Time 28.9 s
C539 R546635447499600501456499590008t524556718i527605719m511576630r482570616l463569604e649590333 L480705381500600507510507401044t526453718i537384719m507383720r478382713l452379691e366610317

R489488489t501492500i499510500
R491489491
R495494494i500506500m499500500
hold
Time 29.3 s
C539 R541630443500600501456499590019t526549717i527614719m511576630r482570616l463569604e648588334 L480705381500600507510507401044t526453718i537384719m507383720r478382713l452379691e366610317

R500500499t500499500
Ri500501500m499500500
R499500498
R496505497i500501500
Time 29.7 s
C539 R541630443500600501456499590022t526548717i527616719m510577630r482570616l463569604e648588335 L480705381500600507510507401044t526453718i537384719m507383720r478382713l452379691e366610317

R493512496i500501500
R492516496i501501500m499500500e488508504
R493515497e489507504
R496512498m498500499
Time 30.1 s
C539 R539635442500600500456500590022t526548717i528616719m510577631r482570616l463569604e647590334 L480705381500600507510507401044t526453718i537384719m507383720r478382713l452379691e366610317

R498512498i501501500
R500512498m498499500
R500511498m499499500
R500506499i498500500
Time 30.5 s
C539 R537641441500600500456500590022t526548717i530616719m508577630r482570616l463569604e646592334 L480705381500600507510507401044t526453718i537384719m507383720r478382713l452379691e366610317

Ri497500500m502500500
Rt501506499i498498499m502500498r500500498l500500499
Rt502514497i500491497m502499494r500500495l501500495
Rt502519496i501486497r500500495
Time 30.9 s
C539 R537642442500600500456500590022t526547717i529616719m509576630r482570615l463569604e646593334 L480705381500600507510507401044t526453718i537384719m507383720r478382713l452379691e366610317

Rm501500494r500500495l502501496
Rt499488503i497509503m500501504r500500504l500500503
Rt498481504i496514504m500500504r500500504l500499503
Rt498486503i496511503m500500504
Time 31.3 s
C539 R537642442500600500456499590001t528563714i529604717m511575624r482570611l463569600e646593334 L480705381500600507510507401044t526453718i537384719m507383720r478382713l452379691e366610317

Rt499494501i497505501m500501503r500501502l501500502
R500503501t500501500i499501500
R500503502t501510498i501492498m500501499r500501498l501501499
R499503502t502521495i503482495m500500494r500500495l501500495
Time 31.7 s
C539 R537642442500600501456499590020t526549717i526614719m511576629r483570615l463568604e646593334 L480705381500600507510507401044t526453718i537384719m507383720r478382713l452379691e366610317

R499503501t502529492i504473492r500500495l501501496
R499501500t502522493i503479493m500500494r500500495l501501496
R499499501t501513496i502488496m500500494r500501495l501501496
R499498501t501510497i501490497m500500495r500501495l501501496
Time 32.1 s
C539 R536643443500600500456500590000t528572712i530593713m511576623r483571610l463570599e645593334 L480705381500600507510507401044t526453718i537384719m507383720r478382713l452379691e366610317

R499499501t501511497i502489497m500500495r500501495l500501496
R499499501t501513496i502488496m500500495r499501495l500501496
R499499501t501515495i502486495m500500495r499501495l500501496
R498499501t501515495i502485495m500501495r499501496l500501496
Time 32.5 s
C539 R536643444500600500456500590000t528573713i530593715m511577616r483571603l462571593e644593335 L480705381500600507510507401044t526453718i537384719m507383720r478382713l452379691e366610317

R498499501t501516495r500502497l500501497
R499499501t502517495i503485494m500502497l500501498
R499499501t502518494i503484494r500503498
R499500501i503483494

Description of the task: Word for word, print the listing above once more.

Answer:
Time 28.9 s
C539 R546635447499600501456499590008t524556718i527605719m511576630r482570616l463569604e649590333 L480705381500600507510507401044t526453718i537384719m507383720r478382713l452379691e366610317

R489488489t501492500i499510500
R491489491
R495494494i500506500m499500500
hold
Time 29.3 s
C539 R541630443500600501456499590019t526549717i527614719m511576630r482570616l463569604e648588334 L480705381500600507510507401044t526453718i537384719m507383720r478382713l452379691e366610317

R500500499t500499500
Ri500501500m499500500
R499500498
R496505497i500501500
Time 29.7 s
C539 R541630443500600501456499590022t526548717i527616719m510577630r482570616l463569604e648588335 L480705381500600507510507401044t526453718i537384719m507383720r478382713l452379691e366610317

R493512496i500501500
R492516496i501501500m499500500e488508504
R493515497e489507504
R496512498m498500499
Time 30.1 s
C539 R539635442500600500456500590022t526548717i528616719m510577631r482570616l463569604e647590334 L480705381500600507510507401044t526453718i537384719m507383720r478382713l452379691e366610317

R498512498i501501500
R500512498m498499500
R500511498m499499500
R500506499i498500500
Time 30.5 s
C539 R537641441500600500456500590022t526548717i530616719m508577630r482570616l463569604e646592334 L480705381500600507510507401044t526453718i537384719m507383720r478382713l452379691e366610317

Ri497500500m502500500
Rt501506499i498498499m502500498r500500498l500500499
Rt502514497i500491497m502499494r500500495l501500495
Rt502519496i501486497r500500495
Time 30.9 s
C539 R537642442500600500456500590022t526547717i529616719m509576630r482570615l463569604e646593334 L480705381500600507510507401044t526453718i537384719m507383720r478382713l452379691e366610317

Rm501500494r500500495l502501496
Rt499488503i497509503m500501504r500500504l500500503
Rt498481504i496514504m500500504r500500504l500499503
Rt498486503i496511503m500500504
Time 31.3 s
C539 R537642442500600500456499590001t528563714i529604717m511575624r482570611l463569600e646593334 L480705381500600507510507401044t526453718i537384719m507383720r478382713l452379691e366610317

Rt499494501i497505501m500501503r500501502l501500502
R500503501t500501500i499501500
R500503502t501510498i501492498m500501499r500501498l501501499
R499503502t502521495i503482495m500500494r500500495l501500495
Time 31.7 s
C539 R537642442500600501456499590020t526549717i526614719m511576629r483570615l463568604e646593334 L480705381500600507510507401044t526453718i537384719m507383720r478382713l452379691e366610317

R499503501t502529492i504473492r500500495l501501496
R499501500t502522493i503479493m500500494r500500495l501501496
R499499501t501513496i502488496m500500494r500501495l501501496
R499498501t501510497i501490497m500500495r500501495l501501496
Time 32.1 s
C539 R536643443500600500456500590000t528572712i530593713m511576623r483571610l463570599e645593334 L480705381500600507510507401044t526453718i537384719m507383720r478382713l452379691e366610317

R499499501t501511497i502489497m500500495r500501495l500501496
R499499501t501513496i502488496m500500495r499501495l500501496
R499499501t501515495i502486495m500500495r499501495l500501496
R498499501t501515495i502485495m500501495r499501496l500501496
Time 32.5 s
C539 R536643444500600500456500590000t528573713i530593715m511577616r483571603l462571593e644593335 L480705381500600507510507401044t526453718i537384719m507383720r478382713l452379691e366610317

R498499501t501516495r500502497l500501497
R499499501t502517495i503485494m500502497l500501498
R499499501t502518494i503484494r500503498
R499500501i503483494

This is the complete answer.